Suppose I have a continuous differentiable surface such as the following:
$$f(x,z)=\sin(e^{2\pi+x^2+z^2}), \space\space\space x,z\in\mathbb{R}$$
As $x$ and $z$ become large, the function oscillates faster and faster. You can see that in the corners of this image:
Now suppose I only evaluate $f$ at some grid of points instead of the whole plane.
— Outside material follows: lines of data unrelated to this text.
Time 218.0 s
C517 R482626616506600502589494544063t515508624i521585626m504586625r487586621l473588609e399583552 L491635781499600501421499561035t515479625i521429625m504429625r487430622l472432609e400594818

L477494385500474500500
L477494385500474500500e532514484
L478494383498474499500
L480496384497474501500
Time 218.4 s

In other words, at:
$$x,z\in{\bigcup_{k=0,\space 2n}\{r(k-n)\}}\space\space n\in\mathbb{N}\space\space r\in(0,\infty)$$
for some given $n$ and $r$. These points are evenly spaced apart on the $xz$ plane, but as $f$ oscillates more and more, the height of the points becomes less predictable (visually).
Now suppose I fit a smooth function $g$ to those points.
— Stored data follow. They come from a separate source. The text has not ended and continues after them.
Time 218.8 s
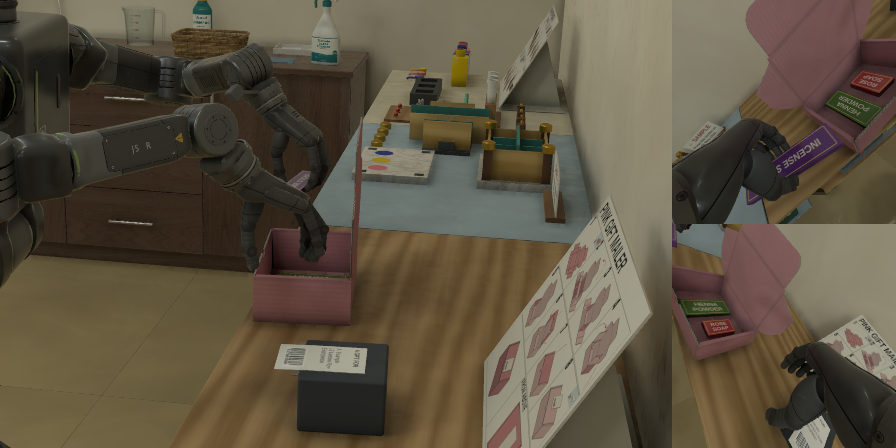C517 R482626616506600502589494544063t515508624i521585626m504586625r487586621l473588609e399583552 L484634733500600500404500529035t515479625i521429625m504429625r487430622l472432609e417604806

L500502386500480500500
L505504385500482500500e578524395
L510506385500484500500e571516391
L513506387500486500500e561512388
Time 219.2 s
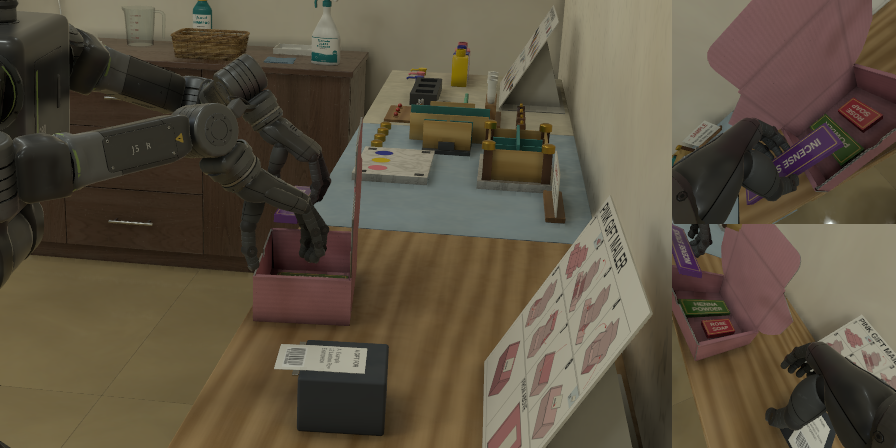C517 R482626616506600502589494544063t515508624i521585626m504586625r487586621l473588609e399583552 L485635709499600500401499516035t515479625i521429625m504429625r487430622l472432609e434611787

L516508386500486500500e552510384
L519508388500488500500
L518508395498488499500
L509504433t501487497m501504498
Here's an animation showing how as I increase $n$, $g$ changes. You can see how sensitive it is near the edges: https://youtu.be/HtH3YCqR-Pw
Is there a name for the set of functions that $g$ belongs to (a set of functions that smoothly interpolate through a set of points)? I'm not really sure what I would call it. Would $g$ be "a smooth continuous interpolation of a uniform discrete sampling of $f$?" I don't think that sounds right since it implies the points $f$ was evaluated at are random. But I'm not really sure what else to call it.